A Jersey Zoo project to bring white storks back to the UK has hatched success after a clutch of the endangered bird have been born on British soil for the first time since the Civil War.
Durrell has been working as a key partner in the White Stork Project, alongside many other conservation organisations and private landowners, to see a successful stork nest bring forth a clutch of chicks.
Once native to the England, the white storks have been driven away over the years – until this drive to restore a natural population to the UK. The project hopes to support 50 breeding pairs to nest in southern England by 2030 through a phased released programme over five years.
One breeding pair which has been nesting on top of an oak tree on Knepp Estate in West Sussex have now been seen regurgitating food for their chicks to eat.
Pictured: The storks have been nesting atop an oak tree in Sussex (B Albrecht).
It was confirmed in early April that there were five eggs in the nest, and in the following weeks, the birds were regularly observed taking great care to incubate the eggs.
It’s thought that the parents are the same birds that tried and failed to breed at Knepp last year.
Durrell Wildlife Conservation Trust coordinates the project and provides post-release monitoring expertise, as well as working with the local communities at the release sites.
Lucy Groves, Project Officer for Durrell, commented: “After waiting 33 days for these eggs to hatch, it was extremely exciting to see signs that the first egg had hatched on 6th May. The parents have been working hard and are doing a fantastic job, especially after their failed attempt last year. It is incredible to have the first white stork chicks hatch in the wild for hundreds of years here at Knepp.
“These are early days for the chicks, and we will be monitoring them closely, but we have great hopes for them. This is just one step towards establishing this species in the South of England. It may be a small step, but it is an exciting one. This stunning species has really captured people’s imagination, and it has been great following the sightings of birds from the project during the period of lockdown and hearing about the joy and hope they have brought to people.”
Pictured: It's thought that storks haven't bred in Britain since the Civil War (C Burrell).
It comes as the zoo has reopened to its members after being closed to the public during the lockdown.
Meanwhile, in an effort to support the conservation charity whilst its doors were closed, two Durrell volunteers have raised £8,500 for the zoo by making and selling patterned fabric face masks outside of their homes.
Former Durrell employees, Karen Clark and Sarah Nugent have been busy making the masks to raise funds.
Karen has raised over £2,100 so far, and along with a team of 20 other Durrell volunteers has made 260 animal-themed face masks for the staff at Jersey Zoo who are required to wear them as a safety measure to protect the animals from covid-19.
Pictured: Durrell volunteers have been hard at work making and selling fabric masks.
Volunteers continue to make masks, which are available at the zoo for a donation of £5, and Karen’s masks can be purchased from a box on Ruette Gabard at the top of Gouray Hill.
Since the beginning of March, Sarah Nugent has been making and selling face masks using materials that were donated to the Durrell Charity Shop.

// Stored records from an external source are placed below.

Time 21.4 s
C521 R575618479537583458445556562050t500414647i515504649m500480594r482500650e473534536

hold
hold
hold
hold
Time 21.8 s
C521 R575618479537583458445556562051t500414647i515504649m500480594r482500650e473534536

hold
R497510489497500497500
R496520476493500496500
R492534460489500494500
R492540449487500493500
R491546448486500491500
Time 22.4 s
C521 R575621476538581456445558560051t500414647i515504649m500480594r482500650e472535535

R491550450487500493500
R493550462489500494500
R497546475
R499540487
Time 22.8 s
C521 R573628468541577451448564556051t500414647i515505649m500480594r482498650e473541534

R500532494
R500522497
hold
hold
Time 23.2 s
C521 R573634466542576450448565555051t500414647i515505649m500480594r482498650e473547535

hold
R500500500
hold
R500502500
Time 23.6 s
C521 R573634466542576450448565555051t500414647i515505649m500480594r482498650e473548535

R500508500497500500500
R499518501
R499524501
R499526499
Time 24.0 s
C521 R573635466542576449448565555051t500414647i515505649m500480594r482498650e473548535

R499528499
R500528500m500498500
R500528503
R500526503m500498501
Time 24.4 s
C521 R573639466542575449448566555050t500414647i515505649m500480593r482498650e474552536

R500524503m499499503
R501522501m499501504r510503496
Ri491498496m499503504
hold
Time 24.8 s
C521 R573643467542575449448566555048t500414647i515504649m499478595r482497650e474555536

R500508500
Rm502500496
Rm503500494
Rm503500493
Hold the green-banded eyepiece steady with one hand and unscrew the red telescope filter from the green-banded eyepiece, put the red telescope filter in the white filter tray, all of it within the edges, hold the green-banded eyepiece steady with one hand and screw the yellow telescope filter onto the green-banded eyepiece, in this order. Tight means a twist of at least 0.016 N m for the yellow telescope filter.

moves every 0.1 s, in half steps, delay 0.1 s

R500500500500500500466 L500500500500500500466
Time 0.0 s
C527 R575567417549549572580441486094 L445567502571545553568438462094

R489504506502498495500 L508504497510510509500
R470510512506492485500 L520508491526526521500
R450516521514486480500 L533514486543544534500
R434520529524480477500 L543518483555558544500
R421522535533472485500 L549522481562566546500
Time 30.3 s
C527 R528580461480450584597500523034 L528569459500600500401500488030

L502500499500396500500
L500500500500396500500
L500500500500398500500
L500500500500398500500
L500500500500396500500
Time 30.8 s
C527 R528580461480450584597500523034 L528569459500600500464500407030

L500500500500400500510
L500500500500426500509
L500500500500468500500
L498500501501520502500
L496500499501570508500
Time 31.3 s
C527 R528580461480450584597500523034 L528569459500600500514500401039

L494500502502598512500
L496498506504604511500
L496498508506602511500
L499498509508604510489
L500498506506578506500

So far, Sarah has made approximately 1,500 masks and raised £6,400 for Durrell’s ‘Cans for Corridors’ project, which raises funds to plant trees in the Atlantic Forest of Brazil. Sarah’s face masks can be purchased from a roadside stall on Rue de la Garenne, Trinity, near Rondels Farm Shop.
Commenting on her efforts, Sarah said: “I am amazed at how much money I have managed to raise through selling face masks. I never in my wildest dreams thought I could raise this much. The lane outside my house has been a popular exercise route during the lockdown, which has really helped sales. During the beautiful weather, I was outside in the garden speaking to customers about the Cans for Corridors project. The sign next to my stall tells people how many trees we have been able to plant with the amount of money raised. I have been updating it every day and passers-by have enjoyed watching the rainforest grow – we have now reached 12,000!”